Reel Recovery cancer retreats foster passion for outdoors, sport and friendship
When Jacob Spears, a Warsaw resident, heard about the Reel Recovery cancer retreat, he was almost exclusively focused on learning to fly fish. That this was a cancer retreat designed for men was initially less of a reason to participate. Months later when reflecting on his experience, he is equally grateful for the valuable experience of comradery and commonality that he found among the group.
“I didn’t know what to expect,” Spears admits. “I had never fly fished before and I wanted to learn. But the entire experience ended up being better than I expected.”
Roughly one year ago Spears was diagnosed with testicular cancer, which had spread to a few lymph nodes. After undergoing surgery at Retreat Doctors’ Hospital in Richmond in late August, Spears received chemotherapy treatment at the Cancer Infusion Center at Riverside Tappahannock Hospital. His treatments lasted from September through Thanksgiving.
Spears was grateful to receive his chemo and follow up care closer to home and among such competent and compassionate staff. It was the staff at the Cancer Center who recommended Spears as a candidate for the Reel Recovery cancer retreat.
Reel Recovery is a national non-profit organization that offers free fly fishing retreats for men living with all forms of cancer. That includes men who are currently battling cancer to men who are many years post-treatment.
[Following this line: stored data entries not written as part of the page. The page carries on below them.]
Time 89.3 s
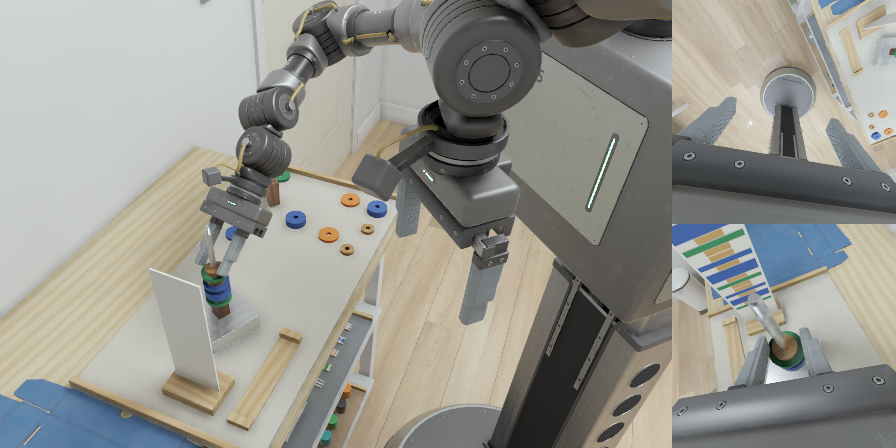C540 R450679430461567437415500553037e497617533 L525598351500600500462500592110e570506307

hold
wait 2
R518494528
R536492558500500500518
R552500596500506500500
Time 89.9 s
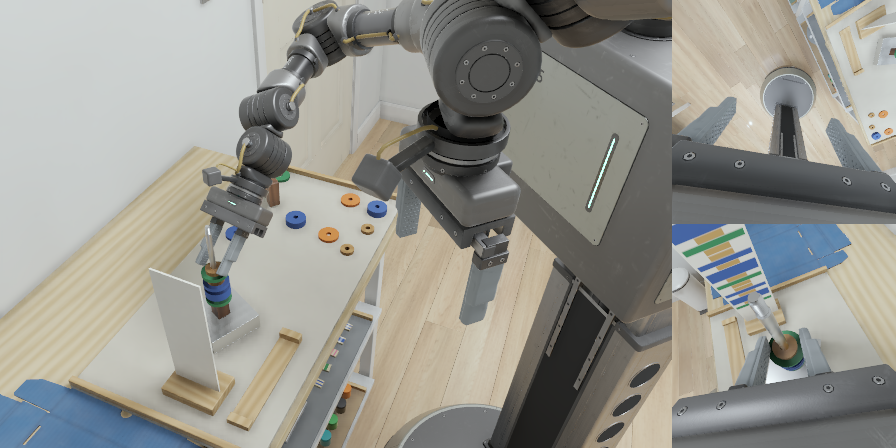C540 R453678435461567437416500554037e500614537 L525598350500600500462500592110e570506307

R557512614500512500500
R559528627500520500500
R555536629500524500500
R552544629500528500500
There are a couple of Virginia retreats scheduled each year – typically one devoted to active military or veterans and another open to anyone. The retreat that Spears attended in May of 2019 took place in Syria, Virginia.
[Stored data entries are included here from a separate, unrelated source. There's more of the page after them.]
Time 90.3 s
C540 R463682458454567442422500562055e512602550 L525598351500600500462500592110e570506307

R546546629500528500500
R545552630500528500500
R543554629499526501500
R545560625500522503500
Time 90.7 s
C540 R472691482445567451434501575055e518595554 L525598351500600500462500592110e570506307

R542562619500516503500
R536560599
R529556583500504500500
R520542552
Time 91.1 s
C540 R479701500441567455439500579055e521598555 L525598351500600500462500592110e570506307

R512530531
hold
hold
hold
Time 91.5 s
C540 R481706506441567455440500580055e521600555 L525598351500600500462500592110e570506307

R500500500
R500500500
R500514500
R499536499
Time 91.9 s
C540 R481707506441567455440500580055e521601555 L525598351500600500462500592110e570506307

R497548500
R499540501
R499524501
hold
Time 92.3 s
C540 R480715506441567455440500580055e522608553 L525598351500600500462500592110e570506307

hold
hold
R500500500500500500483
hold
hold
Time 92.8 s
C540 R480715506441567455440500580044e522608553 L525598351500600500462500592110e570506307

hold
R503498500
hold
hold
Reel Recovery was founded in 2003 by a group of avid fly-fishers, inspired by their friend’s ongoing battle with brain cancer. Witnessing first-hand the beneficial impact fly fishing provided their friend, they created Reel Recovery to provide the same opportunity for other men battling the disease. The organization combines expert fly fishing instruction with directed “courageous conversations” to give men a unique opportunity to share their stories, learn a new skill, form lasting friendships, and gain renewed hope as they confront the challenges of cancer.
While Spears was looking forward to learning to fish, he was not aware of the impact that the many courageous conversations would have on his own cancer journey and retreat experience. Interspersed with fishing instruction, facilitators would lead conversations for the entire group of men. Each retreat is capped at roughly 14 participants to encourage a sense of intimacy and rapport among the group.
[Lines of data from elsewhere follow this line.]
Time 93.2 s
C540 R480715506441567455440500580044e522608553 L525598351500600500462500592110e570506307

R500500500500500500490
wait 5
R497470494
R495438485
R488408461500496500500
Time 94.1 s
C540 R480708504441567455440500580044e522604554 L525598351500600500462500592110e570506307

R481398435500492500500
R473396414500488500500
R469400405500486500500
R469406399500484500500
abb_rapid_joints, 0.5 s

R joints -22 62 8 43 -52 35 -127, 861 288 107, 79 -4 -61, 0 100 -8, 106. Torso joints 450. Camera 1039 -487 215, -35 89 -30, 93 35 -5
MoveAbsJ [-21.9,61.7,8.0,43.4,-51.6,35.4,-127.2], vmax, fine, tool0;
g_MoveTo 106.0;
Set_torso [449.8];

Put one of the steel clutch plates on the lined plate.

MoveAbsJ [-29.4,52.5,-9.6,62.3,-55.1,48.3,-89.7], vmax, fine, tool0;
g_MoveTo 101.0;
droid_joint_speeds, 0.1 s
“Men, by nature, don’t talk about feelings a lot,” admits Spears. “To watch the group open up and share was amazing. There was so much to learn [from each other], especially about the questions you’re afraid to ask.”
Spears also learned that men don’t have to experience the same cancer journey to have a bond. For Spears, he knew his testicular cancer was “behind him” when he finished treatment. But he quickly learned that no one at the retreat cared where you were on the cancer journey. There was still value in sharing what you had been through, talking about the struggles and finding a sense of community among the group.
As for the fishing, Spears was impressed with the caliber of training. Each participant had a guide and was given complete instruction. Spears said there was not a lot of anxiety in learning to fly fish because they provided a lot of help. He’s been trying to find equipment and time to continue the hobby since the retreat.
Spears has also become an advocate for the Reel Recovery retreat experience. He believes it is important for men to learn how to enjoy themselves, no matter how recent or long ago their experience with cancer.
“If a guy has cancer and any interest in the outdoors, he needs to go,” Spears says.
He knows first-hand how valuable the experience can be.